Twist #024 – Film at Eleven by Morris Hershman

film-at-eleven

The small black coupe parked at the curb after an urgent squeal of tires. Two men hurried out into a chilling rain that plopped against their hats and coats.

“He must be close by,” Second-grade Detective Rory Dalcross snapped. “The stoolie said he’d seen our customer on this block.”

“The creep could be out past Weehawken considering the time it took us to crawl over here,” Detective Ed Aiken argued, muffling a sneeze. “I knew something would get us out on the street at a quarter to eleven on a miserable night like thi–“

“So help me, we’ve got him!” Dalcross suddenly snapped his heavy fingers. “The perp is in that movie theatre for sure.”

“How could you know that?” the snarly Aiken demanded. “Besides, it’s a building with six separate movies, and he could walk out while we’re in a different branch of the sixplex.”

“He won’t.”

“How can you know that?”

“Because the show in theatre number four won’t be finished until five minutes to eleven.”

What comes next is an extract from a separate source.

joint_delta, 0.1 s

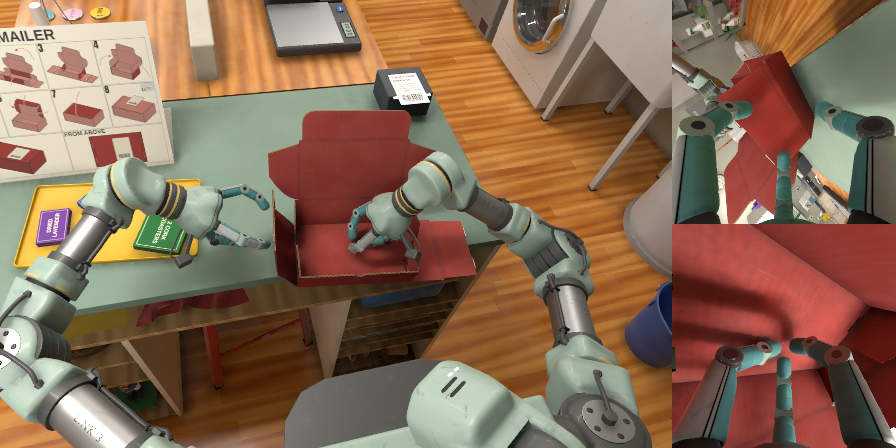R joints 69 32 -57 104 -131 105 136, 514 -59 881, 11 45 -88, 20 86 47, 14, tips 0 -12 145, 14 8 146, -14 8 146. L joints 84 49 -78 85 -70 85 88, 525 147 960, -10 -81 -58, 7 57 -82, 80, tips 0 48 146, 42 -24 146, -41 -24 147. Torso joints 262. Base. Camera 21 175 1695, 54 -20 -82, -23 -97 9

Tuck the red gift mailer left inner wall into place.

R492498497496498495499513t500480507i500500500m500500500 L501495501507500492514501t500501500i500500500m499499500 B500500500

“Huh? You think you even know which theatre he’s in?”

“I sure do, Ed.” Dalcross grinned confidently. “Take my advice and get with the program.”

Only the rain hurried him now as he walked behind his partner into the crowded softly-lighted lobby. Both men showed their I.D. cards to the first usher, who called out the anxious looking manager.

“Is this culprit–” the manager swallowed hard– “dangerous?”

“Judge for yourself. Lloyd Newburn was serving two consecutive life sentences at Ossining until last week when he shot a couple of guards and broke out. One guard was killed. The other will survive — as an imbecile.”

“Oh, Lord! Well, shouldn’t you have more men with you?”

“There’s no time for that. But we’ll get him before the show is over. There’ll be no trouble for the patrons.”

The detectives walked side-by-side with the pallid-faced manager. Lobby games were in full and noisy use. Young men and women carrying soft drinks or popcorn were surging back to various theatres. A crowd shuffled out of theatre number five. Dalcross was so sure of himself he didn’t look at any of the departing patrons, but his partner stared at the men.

After leaving his down coat on a lobby chair, Dalcross walked inconspicuously into theatre number four. At the back, he let his eyes get used to the darkness. He didn’t look at the screen, having previously seen the flick twice.